La création d’une commission d’enquête parlementaire « sur les conditions d’abattage des animaux de boucherie dans les abattoirs français », a été officialisée mardi 22 mars à l’Assemblée nationale, où la conférence des présidents en a pris acte.

Cette commission d’enquête, dont la demande a été jugée recevable la semaine dernière par la commission des affaires économiques, fait suite aux scandales dans les abattoirs d’Alès et du Vigan (Gard) révélés ces derniers mois par l’association de défense des animaux L214, explique le député Olivier Falorni, apparenté au groupe des radicaux de gauche, qui avait déposé une proposition de résolution pour la création de la commission fin février soutenu par Laurence Abeille, cheffe de file chez Europe Écologie les verts pour les questions en rapport avec la condition animale.

Chaque groupe parlementaire a droit à une commission d’enquête par session de l’Assemblée.

« Chevaux découpés encore vivants, moutons violemment jetés au mur, bovins suspendus par une patte et agonisant pendant la saignée, porcelets mal étourdis et conscients sur la chaîne d’abattage, souligne le député de Charente-Maritime dans l’exposé des motifs de sa résolution. Autant d’actes de cruauté ignobles, perpétrés avec sadisme et amusement, que l’association dénonce mais elle pointe également “un matériel défaillant, un personnel incompétent, des vétérinaires absents”. »

« GARANTIR LE RESPECT DES RÈGLES ÉLÉMENTAIRES D’HYGIÈNE »

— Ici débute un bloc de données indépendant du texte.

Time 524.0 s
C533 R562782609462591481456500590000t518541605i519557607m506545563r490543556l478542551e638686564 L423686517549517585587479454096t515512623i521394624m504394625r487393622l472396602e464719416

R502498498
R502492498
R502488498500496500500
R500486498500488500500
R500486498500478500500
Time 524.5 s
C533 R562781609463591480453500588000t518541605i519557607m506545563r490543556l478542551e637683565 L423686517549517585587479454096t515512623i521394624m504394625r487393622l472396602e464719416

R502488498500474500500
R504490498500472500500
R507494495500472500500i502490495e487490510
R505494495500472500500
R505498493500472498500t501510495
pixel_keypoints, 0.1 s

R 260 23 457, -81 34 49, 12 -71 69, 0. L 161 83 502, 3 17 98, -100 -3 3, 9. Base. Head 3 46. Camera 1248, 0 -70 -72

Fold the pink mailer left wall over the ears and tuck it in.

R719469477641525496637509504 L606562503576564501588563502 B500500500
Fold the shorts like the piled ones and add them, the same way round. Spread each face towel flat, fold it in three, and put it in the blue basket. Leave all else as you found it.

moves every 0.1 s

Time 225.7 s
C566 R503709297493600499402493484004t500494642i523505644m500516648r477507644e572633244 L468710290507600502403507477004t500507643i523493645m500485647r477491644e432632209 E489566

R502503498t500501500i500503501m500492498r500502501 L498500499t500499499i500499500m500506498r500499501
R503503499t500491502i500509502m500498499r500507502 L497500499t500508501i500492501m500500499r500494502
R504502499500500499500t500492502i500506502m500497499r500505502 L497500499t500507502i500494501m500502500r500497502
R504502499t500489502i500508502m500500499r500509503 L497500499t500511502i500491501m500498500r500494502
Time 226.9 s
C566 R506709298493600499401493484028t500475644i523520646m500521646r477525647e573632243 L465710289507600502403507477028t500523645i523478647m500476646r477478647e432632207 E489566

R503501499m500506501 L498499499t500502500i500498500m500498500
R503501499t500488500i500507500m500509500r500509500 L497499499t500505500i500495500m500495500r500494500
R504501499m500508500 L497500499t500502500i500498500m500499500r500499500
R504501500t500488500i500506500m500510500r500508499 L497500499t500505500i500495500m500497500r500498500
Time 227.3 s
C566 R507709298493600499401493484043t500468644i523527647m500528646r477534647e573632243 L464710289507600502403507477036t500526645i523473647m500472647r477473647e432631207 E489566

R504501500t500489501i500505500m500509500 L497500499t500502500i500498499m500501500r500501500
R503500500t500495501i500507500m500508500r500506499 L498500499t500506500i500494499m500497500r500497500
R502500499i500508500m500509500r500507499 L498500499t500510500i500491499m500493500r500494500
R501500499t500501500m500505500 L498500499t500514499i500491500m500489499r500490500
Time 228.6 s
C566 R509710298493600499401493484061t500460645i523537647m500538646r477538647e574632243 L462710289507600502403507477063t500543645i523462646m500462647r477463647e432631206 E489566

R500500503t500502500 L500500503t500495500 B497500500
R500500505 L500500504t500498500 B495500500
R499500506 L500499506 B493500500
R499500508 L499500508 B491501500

Onze ONG de défense des animaux avaient réclamé fin février la création d’une telle commission dans une lettre adressée au premier ministre, Manuel Valls, quelques jours après la révélation de mauvais traitements dans l’abattoir du Vigan, fermé le 23 février à titre conservatoire. Quatre mois auparavant, une affaire similaire avait déjà été révélée par L214 dans un abattoir municipal d’Alès, également fermé depuis.

Les scandales se suivent et se ressemblent. Après les discours rassurants à la suite d’Alès et du Vigan, Rien n’a changé dans la pratique « , dénonce la porte-parole de L214, Brigitte Gothière, alors que les deux établissements du Gard, toujours sous le coup d’enquêtes judiciaires et administratives, ont rouvert un et deux mois après leur fermeture à titre conservatoire.

La nouvelle défaillance de Mauléon, révélée par le Monde témoigne de l’urgence de réagir.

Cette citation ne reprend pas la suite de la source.